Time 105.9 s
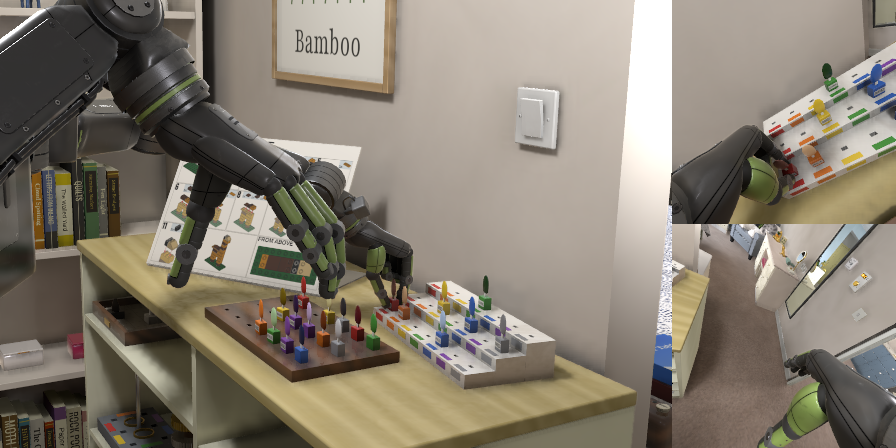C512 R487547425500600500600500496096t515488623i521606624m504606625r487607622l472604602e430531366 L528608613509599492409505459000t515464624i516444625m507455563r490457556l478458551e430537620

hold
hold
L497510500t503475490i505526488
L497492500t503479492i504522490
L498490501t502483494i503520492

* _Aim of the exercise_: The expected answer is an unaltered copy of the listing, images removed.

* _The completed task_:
Time 105.9 s
C512 R487547425500600500600500496096t515488623i521606624m504606625r487607622l472604602e430531366 L528608613509599492409505459000t515464624i516444625m507455563r490457556l478458551e430537620

hold
hold
L497510500t503475490i505526488
L497492500t503479492i504522490
L498490501t502483494i503520492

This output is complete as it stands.